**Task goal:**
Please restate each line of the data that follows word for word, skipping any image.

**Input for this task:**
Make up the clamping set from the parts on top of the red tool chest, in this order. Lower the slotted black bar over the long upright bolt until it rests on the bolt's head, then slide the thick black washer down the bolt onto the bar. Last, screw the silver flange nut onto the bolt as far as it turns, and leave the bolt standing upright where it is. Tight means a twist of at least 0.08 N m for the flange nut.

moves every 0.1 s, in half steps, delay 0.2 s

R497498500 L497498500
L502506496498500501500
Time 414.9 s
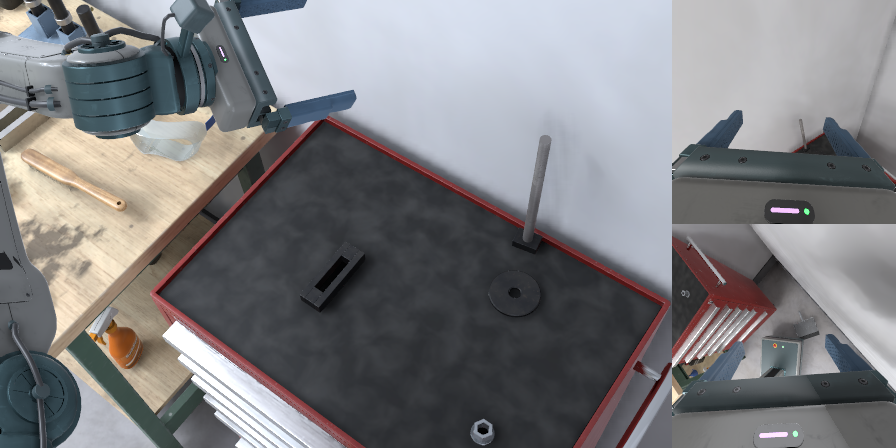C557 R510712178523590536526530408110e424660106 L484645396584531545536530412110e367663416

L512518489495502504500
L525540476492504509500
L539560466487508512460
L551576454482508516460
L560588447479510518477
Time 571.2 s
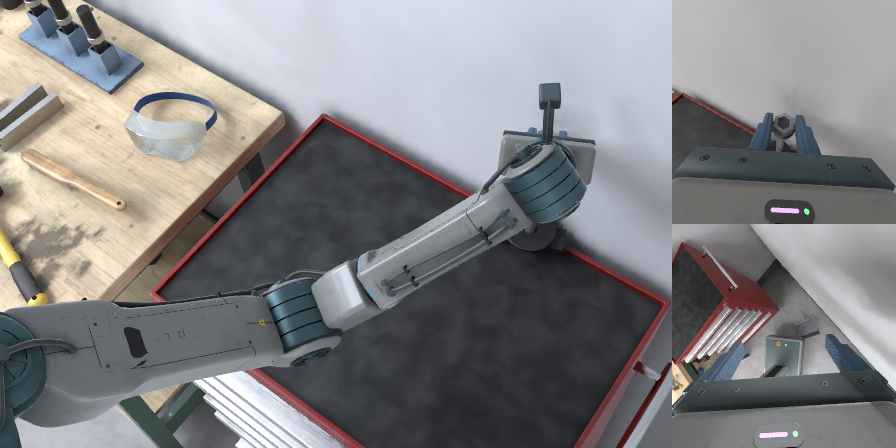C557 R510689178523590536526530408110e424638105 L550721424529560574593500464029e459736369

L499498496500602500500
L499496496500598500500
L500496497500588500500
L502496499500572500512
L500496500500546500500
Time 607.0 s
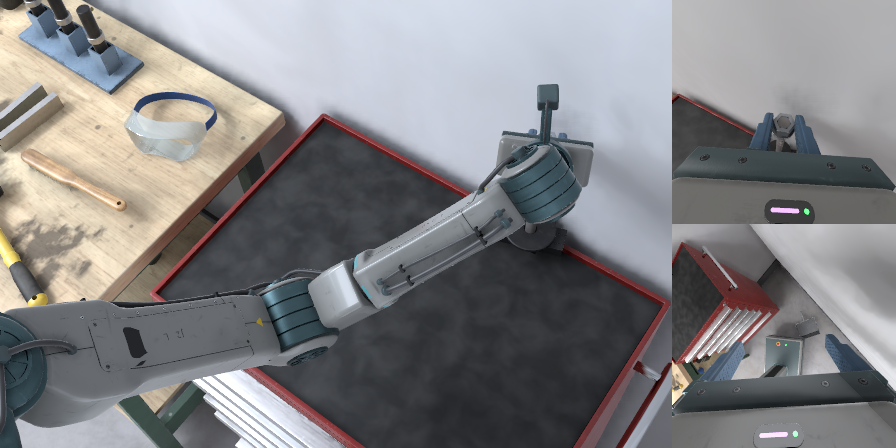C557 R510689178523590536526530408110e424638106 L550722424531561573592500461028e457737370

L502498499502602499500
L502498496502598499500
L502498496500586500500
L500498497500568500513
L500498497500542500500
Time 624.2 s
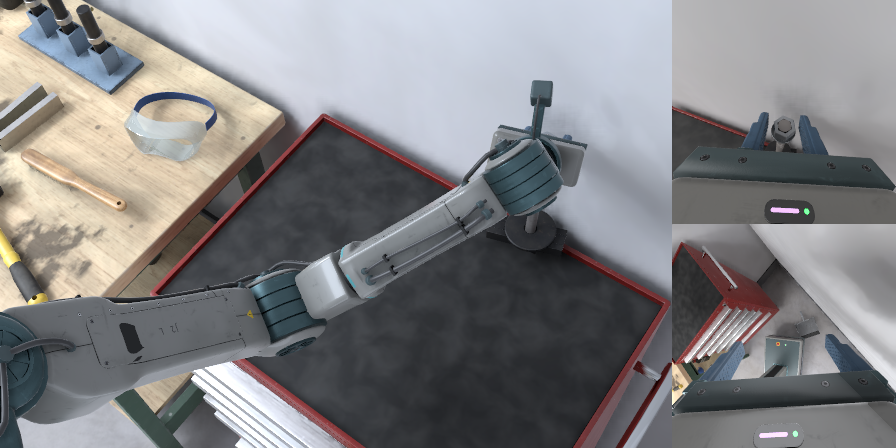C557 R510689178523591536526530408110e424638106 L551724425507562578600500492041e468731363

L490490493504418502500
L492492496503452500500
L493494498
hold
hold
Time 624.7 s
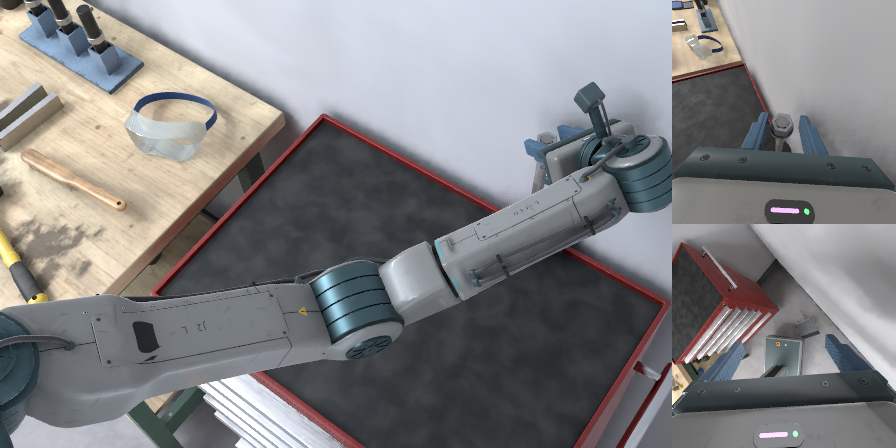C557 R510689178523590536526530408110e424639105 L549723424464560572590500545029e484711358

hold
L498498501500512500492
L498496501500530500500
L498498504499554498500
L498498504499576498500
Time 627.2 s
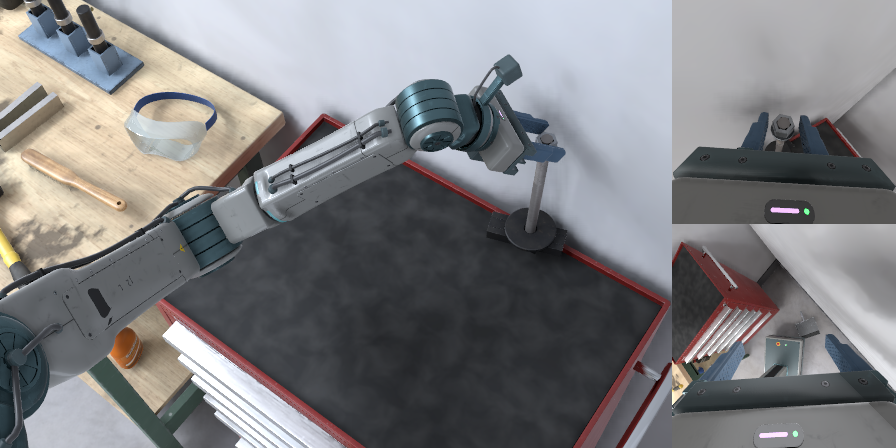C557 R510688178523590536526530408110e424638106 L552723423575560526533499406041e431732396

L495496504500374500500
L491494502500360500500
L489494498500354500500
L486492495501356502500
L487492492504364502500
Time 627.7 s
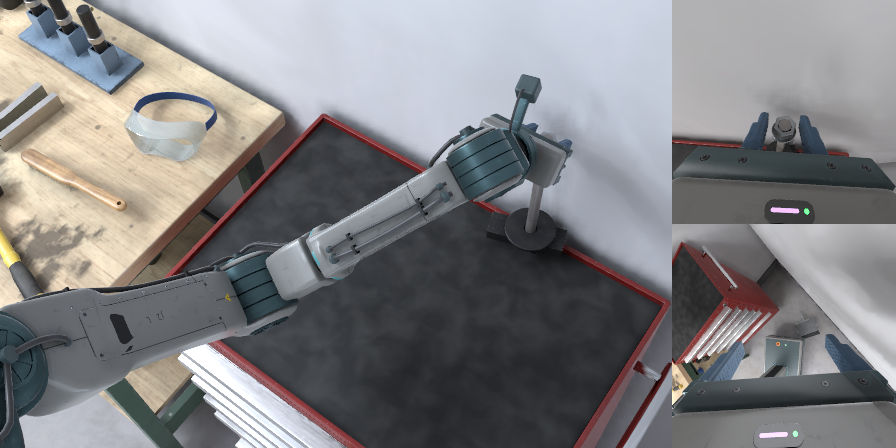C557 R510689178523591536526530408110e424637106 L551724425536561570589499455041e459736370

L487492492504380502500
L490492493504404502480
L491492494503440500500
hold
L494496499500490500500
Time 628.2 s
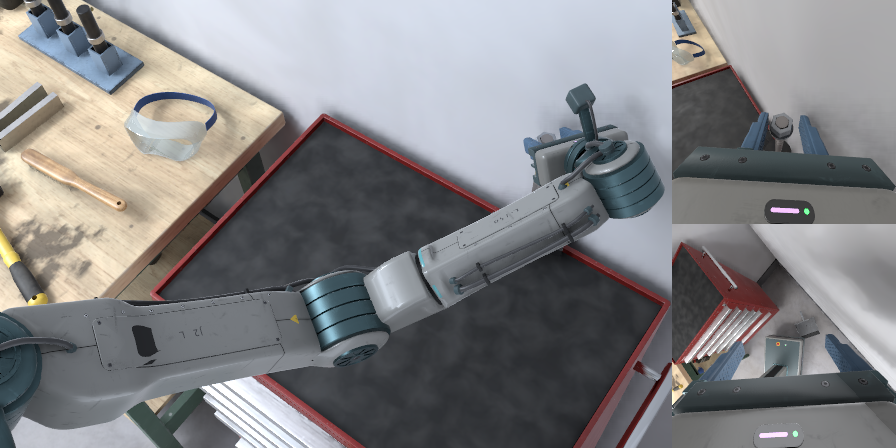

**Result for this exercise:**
Make up the clamping set from the parts on top of the red tool chest, in this order. Lower the slotted black bar over the long upright bolt until it rests on the bolt's head, then slide the thick black washer down the bolt onto the bar. Last, screw the silver flange nut onto the bolt as far as it turns, and leave the bolt standing upright where it is. Tight means a twist of at least 0.08 N m for the flange nut.

moves every 0.1 s, in half steps, delay 0.2 s

R497498500 L497498500
L502506496498500501500
Time 414.9 s
C557 R510712178523590536526530408110e424660106 L484645396584531545536530412110e367663416

L512518489495502504500
L525540476492504509500
L539560466487508512460
L551576454482508516460
L560588447479510518477
Time 571.2 s
C557 R510689178523590536526530408110e424638105 L550721424529560574593500464029e459736369

L499498496500602500500
L499496496500598500500
L500496497500588500500
L502496499500572500512
L500496500500546500500
Time 607.0 s
C557 R510689178523590536526530408110e424638106 L550722424531561573592500461028e457737370

L502498499502602499500
L502498496502598499500
L502498496500586500500
L500498497500568500513
L500498497500542500500
Time 624.2 s
C557 R510689178523591536526530408110e424638106 L551724425507562578600500492041e468731363

L490490493504418502500
L492492496503452500500
L493494498
hold
hold
Time 624.7 s
C557 R510689178523590536526530408110e424639105 L549723424464560572590500545029e484711358

hold
L498498501500512500492
L498496501500530500500
L498498504499554498500
L498498504499576498500
Time 627.2 s
C557 R510688178523590536526530408110e424638106 L552723423575560526533499406041e431732396

L495496504500374500500
L491494502500360500500
L489494498500354500500
L486492495501356502500
L487492492504364502500
Time 627.7 s
C557 R510689178523591536526530408110e424637106 L551724425536561570589499455041e459736370

L487492492504380502500
L490492493504404502480
L491492494503440500500
hold
L494496499500490500500
Time 628.2 s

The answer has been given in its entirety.